Suppose the Voynich manuscript were written by a time traveler from the future.  Suppose the language in the manuscript is a language that has not yet come to exist, but that will exist at some time in the future, when time machines are built.  Suppose the author were an explorer, who went to the Middle Ages, and either brought the Voynich manuscript with him, or wrote it in the past, in his own language, to record knowledge he had brought from the future to help him survive in the Middle Ages.

It's a crazy hypothesis, but I'm definitely not the first person to think along these lines.  But I think I'm the first person to think of a way to practically use the hypothesis to propose a way to decipher it.

Supposing the manuscript were written by someone  from the future writing in a future language and script, then this hypothesis let's us figure out what that language and script is right now.

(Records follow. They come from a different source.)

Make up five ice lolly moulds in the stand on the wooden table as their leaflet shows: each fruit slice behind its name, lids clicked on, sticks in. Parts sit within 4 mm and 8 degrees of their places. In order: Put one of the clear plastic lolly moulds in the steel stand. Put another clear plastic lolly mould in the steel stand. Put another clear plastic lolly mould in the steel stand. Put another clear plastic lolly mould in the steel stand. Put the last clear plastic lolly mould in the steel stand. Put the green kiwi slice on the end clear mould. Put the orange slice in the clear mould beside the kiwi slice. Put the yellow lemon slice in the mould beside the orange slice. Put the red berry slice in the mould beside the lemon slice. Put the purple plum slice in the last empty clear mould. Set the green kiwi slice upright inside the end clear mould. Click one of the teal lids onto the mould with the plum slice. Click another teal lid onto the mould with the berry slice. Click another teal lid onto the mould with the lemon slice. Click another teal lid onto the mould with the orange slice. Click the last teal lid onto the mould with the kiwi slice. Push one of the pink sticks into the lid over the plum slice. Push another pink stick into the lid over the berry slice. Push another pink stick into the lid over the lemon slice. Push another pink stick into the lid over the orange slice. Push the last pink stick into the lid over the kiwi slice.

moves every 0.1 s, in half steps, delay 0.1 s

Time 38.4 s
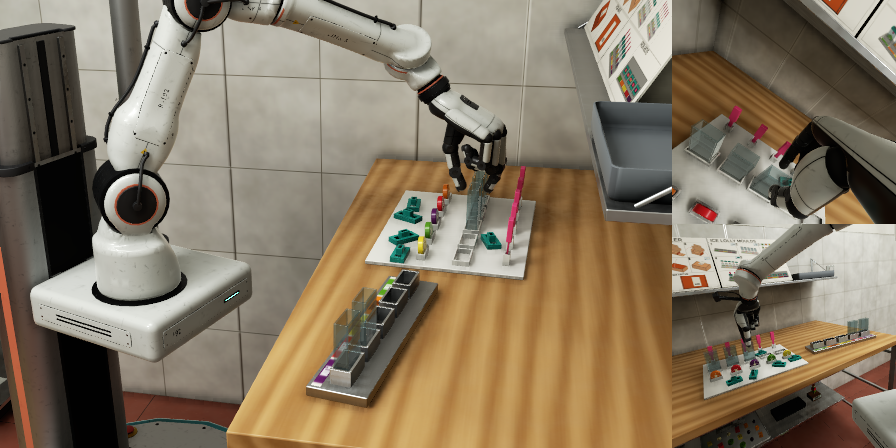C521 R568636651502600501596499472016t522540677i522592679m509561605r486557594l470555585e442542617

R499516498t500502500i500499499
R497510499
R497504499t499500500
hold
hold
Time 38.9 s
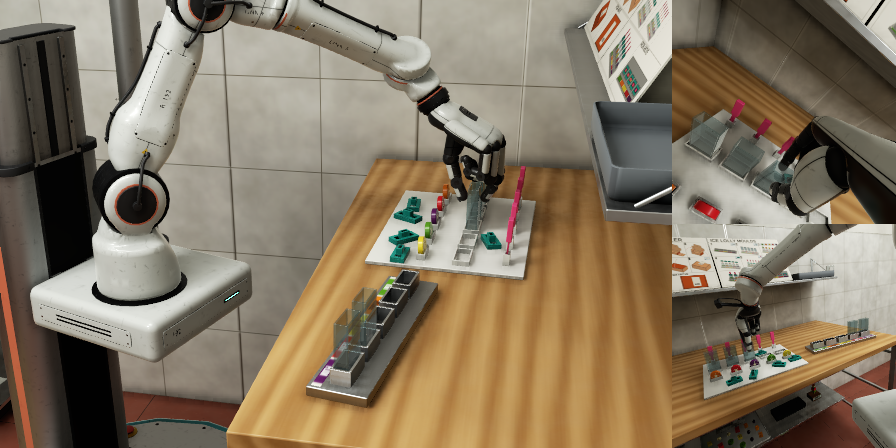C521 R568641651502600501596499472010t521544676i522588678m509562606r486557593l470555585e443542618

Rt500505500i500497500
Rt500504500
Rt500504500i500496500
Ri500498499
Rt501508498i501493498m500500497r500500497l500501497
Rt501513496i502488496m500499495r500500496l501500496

We need a team of linguists.  People unfamiliar with the Voynich manuscript, its history, proposed theories of it, yet proficient in the patterns of human language and writing.  We will introduce this team to the symbols, and how they occur in words, but absolutely not to actual passages in the actual book.  We ask them to  assign meaning to the symbols.  They assign them in a way based on human language, but not on supposed translations of the text, but otherwise arbitrary.  Whatever meaning they want, so long as it is consistent with what they know about other languages.  This task is similar to the construction of Dothraki, Klingon, or Quenya; we're not asking them to decipher, but to invent.  It is important that their decision of meaning is by no means influenced by hypotheses about the words as they occur in the manuscript.

Then, whatever language they come up with using those symbols, we declare those symbols to be the Voynich language.  We publish books listing all of the rules of the Voynich  language, and start popularizing the language, maybe through fictional universe tie-ins.

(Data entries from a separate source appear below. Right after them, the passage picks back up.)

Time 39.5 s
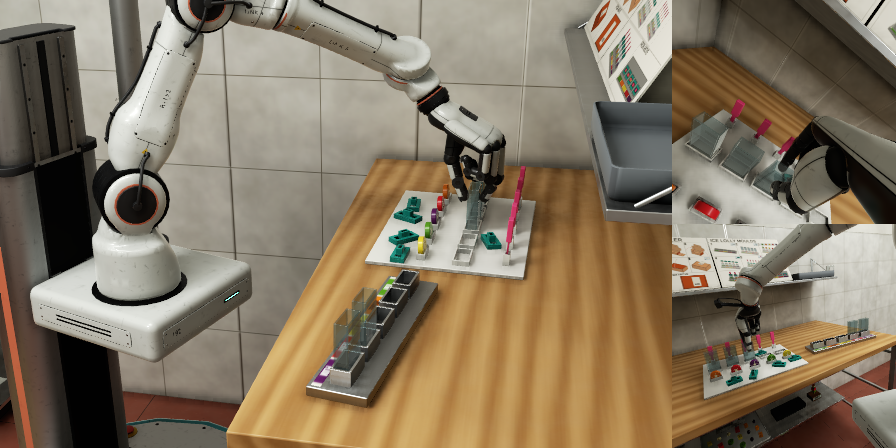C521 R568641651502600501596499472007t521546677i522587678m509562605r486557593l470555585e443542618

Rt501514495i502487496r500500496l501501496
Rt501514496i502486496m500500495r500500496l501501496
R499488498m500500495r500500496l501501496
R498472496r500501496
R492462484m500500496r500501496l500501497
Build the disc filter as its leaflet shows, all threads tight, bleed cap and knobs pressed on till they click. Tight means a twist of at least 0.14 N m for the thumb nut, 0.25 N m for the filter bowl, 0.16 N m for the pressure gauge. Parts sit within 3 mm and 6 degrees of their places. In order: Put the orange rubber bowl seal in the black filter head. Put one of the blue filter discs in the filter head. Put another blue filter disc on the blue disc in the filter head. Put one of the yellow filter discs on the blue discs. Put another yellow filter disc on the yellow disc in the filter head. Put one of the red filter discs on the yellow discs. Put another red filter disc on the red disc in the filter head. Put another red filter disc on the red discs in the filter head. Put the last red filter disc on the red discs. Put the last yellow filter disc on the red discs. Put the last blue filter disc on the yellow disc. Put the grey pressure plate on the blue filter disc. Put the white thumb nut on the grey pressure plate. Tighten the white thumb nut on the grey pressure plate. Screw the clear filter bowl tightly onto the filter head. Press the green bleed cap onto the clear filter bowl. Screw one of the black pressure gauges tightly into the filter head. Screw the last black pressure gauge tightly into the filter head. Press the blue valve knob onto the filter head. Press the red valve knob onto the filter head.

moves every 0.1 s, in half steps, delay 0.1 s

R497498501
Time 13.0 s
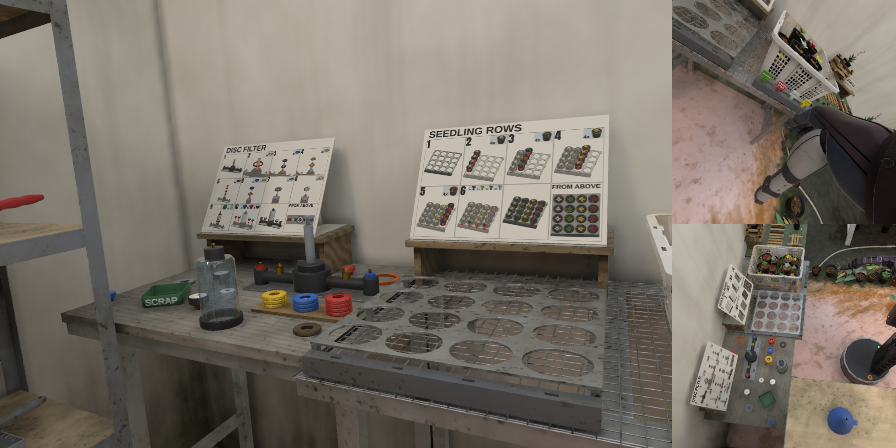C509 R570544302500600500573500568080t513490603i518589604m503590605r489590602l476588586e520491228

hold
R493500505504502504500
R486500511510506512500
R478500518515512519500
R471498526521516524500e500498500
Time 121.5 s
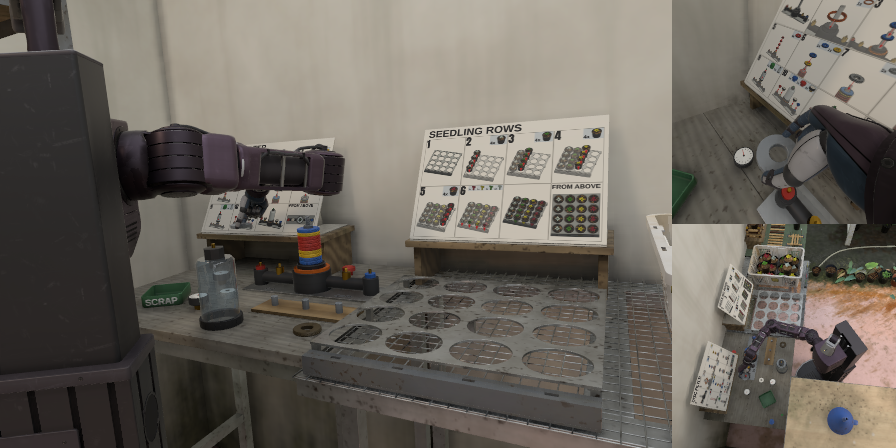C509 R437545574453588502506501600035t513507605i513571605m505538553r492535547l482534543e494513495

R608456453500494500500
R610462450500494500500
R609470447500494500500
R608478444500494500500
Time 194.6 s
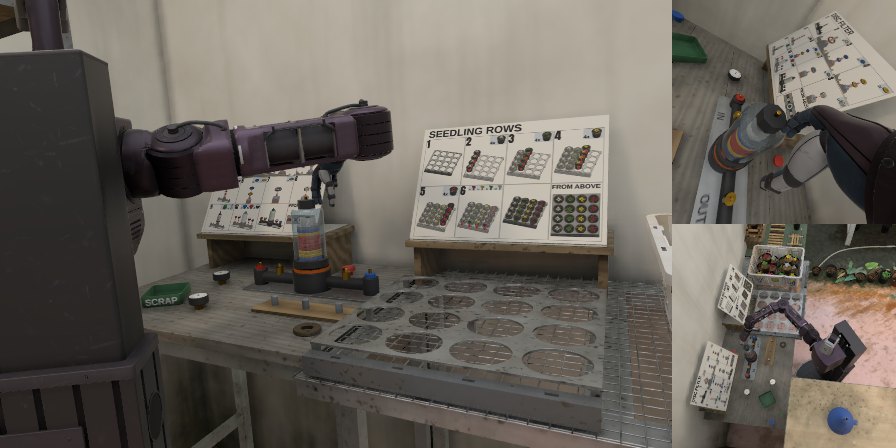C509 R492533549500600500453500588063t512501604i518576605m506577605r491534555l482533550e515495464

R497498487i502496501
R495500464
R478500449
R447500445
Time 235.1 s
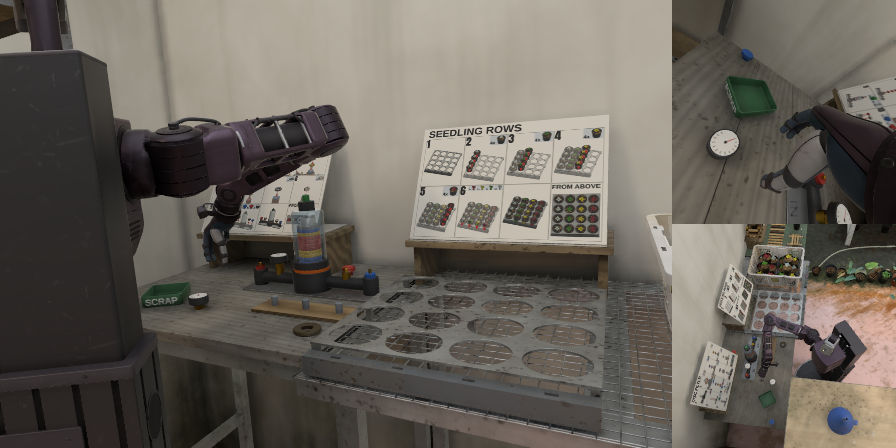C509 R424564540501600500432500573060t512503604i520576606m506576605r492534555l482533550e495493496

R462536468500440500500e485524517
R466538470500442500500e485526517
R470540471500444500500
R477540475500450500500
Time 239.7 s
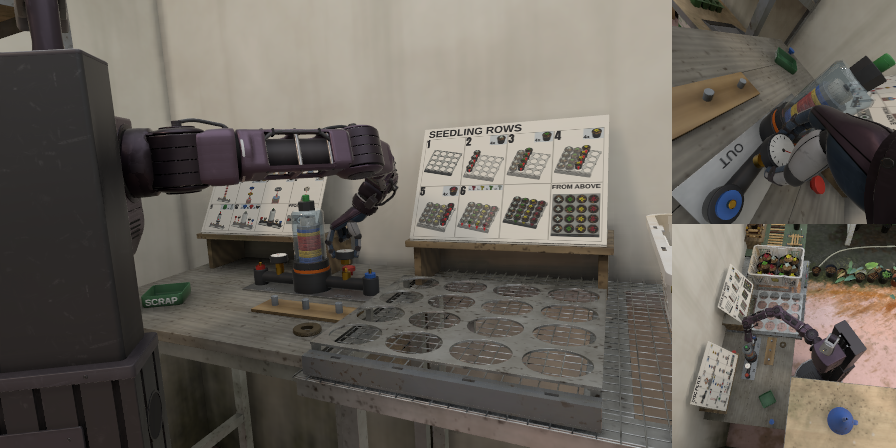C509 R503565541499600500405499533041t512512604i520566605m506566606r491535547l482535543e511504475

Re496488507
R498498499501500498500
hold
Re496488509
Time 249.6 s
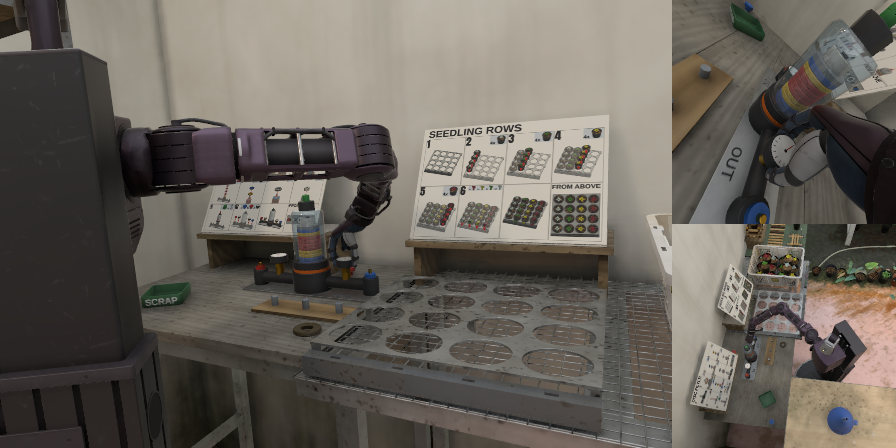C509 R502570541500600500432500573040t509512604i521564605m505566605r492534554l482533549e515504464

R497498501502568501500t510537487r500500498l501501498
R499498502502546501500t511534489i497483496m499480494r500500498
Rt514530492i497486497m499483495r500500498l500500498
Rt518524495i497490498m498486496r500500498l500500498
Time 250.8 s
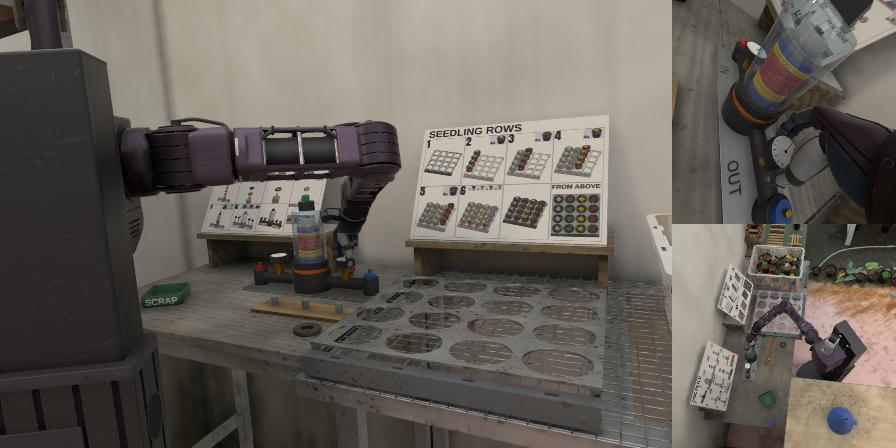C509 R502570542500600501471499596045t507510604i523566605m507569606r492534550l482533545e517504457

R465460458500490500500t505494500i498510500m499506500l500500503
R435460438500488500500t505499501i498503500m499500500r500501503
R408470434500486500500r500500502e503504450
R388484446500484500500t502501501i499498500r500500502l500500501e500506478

Assuming that our construction of the Voynich language begins seeing use, then, if the original Voynich manuscript were indeed written by a time traveler from the future, we would expect the author's use of the Voynich language to, at worst, be a naturally evolved version of our published Voynich language.

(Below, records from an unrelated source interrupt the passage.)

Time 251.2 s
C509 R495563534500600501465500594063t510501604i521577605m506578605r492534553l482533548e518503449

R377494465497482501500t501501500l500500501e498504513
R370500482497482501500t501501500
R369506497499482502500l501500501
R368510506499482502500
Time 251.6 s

We have now reduced the problem of deciphering a bizarre and alien script with no clues as to content, to a matter of translating one version of a language to a later version of the same language.  This is much easier to work with.

If it turns out that our published Voynich language sheds absolutely no knowledge on what the original Voynich manuscript says, then I think we can fairly safely rule out the possibility of time travelers from the future.  If, using our invented language, we are able to clearly read the Voynich manuscript, then that is pretty strong evidence for the existence of future time travel.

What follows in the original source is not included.